Inteligencia artificial y talento humano – El Cronista

Durante los últimos años se instaló una discusión que parece atravesar todos los ámbitos del mundo del trabajo: ¿el futuro pertenece a la inteligencia artificial o al talento humano? Es un planteo atractivo, pero también engañoso. La pregunta correcta no es cuál de los dos prevalecerá, sino cómo lograr que ambos se potencien. El diferencial comienza a construirse cuando las organizaciones son capaces de generar una cultura donde aprender forme parte del trabajo cotidiano y donde las personas se desarrollen y crezcan al mismo ritmo que la tecnología, e incluso de manera tal que sea ese mismo desarrollo y crecimiento del talento humano el que impulse la innovación tecnológica.

La verdadera ventaja competitiva ya no reside únicamente en incorporar nuevas tecnologías. Tampoco alcanza con contar con equipos altamente calificados si sus conocimientos permanecen estáticos. El diferencial comienza a construirse cuando las organizaciones son capaces de generar una cultura donde aprender forme parte del trabajo cotidiano y donde las personas evolucionen al mismo ritmo que la tecnología.

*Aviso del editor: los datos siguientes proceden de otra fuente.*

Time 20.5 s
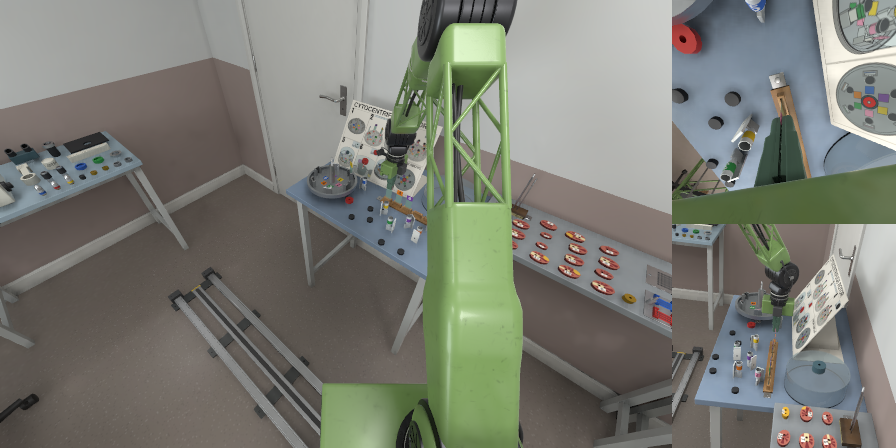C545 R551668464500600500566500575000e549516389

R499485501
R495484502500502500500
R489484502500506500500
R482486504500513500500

No se trata de una percepción. El Future of Jobs Report 2025, elaborado por el World Economic Forum, estima que cerca del 40% de las habilidades requeridas para un empleo cambiarán antes de 2030, mientras que seis de cada diez trabajadores necesitarán actualizar o reconvertir sus competencias durante los próximos años. En paralelo, la gran mayoría de las empresas consultadas reconoce que la inversión más estratégica para mantener su competitividad será el desarrollo de capacidades en sus equipos. En otras palabras, la actualización del conocimiento pasó a ser un activo empoderado por la aparición de la IA, y debe sostenerse permanentemente.

Este cambio también modifica la manera en que entendemos una carrera profesional. Durante décadas imaginamos el crecimiento como una escalera: ingresar, acumular experiencia, ascender y liderar. Hoy las trayectorias se parecen mucho menos a un recorrido lineal y mucho más a una red de oportunidades donde aprender una nueva tecnología, participar en proyectos interdisciplinarios, trabajar con equipos multiculturales o asumir desafíos internacionales forman parte del mismo proceso de desarrollo.

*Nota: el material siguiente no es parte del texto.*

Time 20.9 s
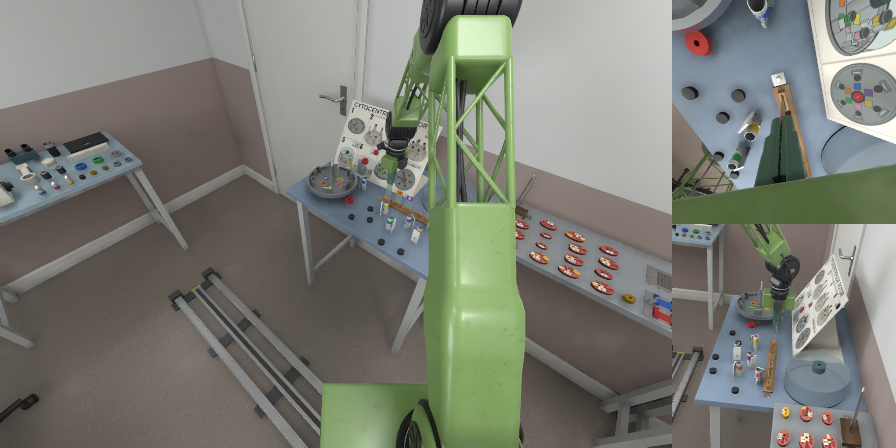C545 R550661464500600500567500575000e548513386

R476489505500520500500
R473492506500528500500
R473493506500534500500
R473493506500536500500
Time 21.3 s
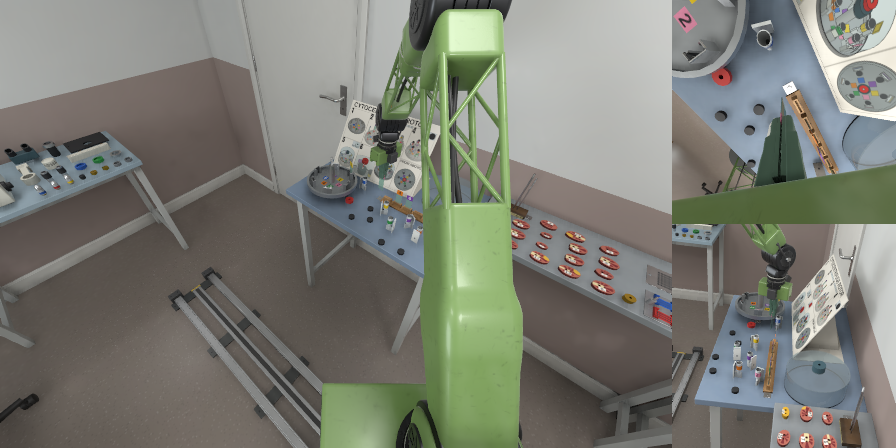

En ese contexto, la inteligencia artificial representa probablemente un desafío troncal de nuestra generación. El verdadero interrogante ya no es cuántas tareas podrán automatizarse, sino cuántas organizaciones serán capaces de preparar a sus equipos para trabajar junto a estas nuevas herramientas. La tecnología, por sí sola, no transforma empresas. Son las personas quienes custodian y la convierten en mejores decisiones, procesos más eficientes, innovación y nuevas oportunidades de negocio.

Esa transformación también redefine el rol de las organizaciones. Ya no alcanza con atraer talento; es necesario crear entornos donde ese talento pueda desarrollarse de manera constante. Hablar de capacitación, entonces, resulta insuficiente. El desafío consiste en construir culturas de aprendizaje continuo, donde la curiosidad, la colaboración y la actualización permanente sean parte de la experiencia diaria y no una instancia aislada.

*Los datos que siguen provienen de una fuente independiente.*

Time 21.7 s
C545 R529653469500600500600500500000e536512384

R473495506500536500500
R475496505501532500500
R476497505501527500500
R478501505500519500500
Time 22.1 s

En ABB, esa visión se traduce en una estrategia que combina plataformas globales de aprendizaje, certificaciones internacionales, academias técnicas para perfiles STEM, programas de mentoría, formación en inteligencia artificial y herramientas digitales, además de experiencias que permiten participar en proyectos internacionales sin necesidad de abandonar el país. Más que ofrecer cursos, el objetivo es que el aprendizaje acompañe cada etapa del desarrollo profesional.

Hace apenas una década, para participar en un proyecto de ingeniería para Europa o Norteamérica, la respuesta casi siempre era la misma: había que hacer las valijas. Hoy cada vez más profesionales trabajan desde Argentina para clientes distribuidos en distintos continentes, colaborando en tiempo real con equipos multiculturales y utilizando tecnologías que eliminan las fronteras físicas.Desde Argentina, ABB se consolidó como un hub estratégico de ingeniería y exportación de servicios basados en el conocimiento y en 2025 profesionales argentinos participaron en proyectos para Estados Unidos, Canadá, México, Francia y Reino Unido, exportando más de 28.000 horas de servicios de ingeniería.

Respecto de la innovación, cambió su valor. Existe una tendencia a asociarla exclusivamente con el desarrollo tecnológico, cuando en realidad suele surgir del encuentro entre talentos y perspectivas diferentes. Equipos diversos, integrados por personas con distintas experiencias, disciplinas y generaciones, producen soluciones más creativas y toman mejores decisiones frente a problemas complejos. La diversidad y la inclusión dejaron hace tiempo de ser únicamente una agenda de gestión de personas para convertirse en un habilitador concreto de la innovación.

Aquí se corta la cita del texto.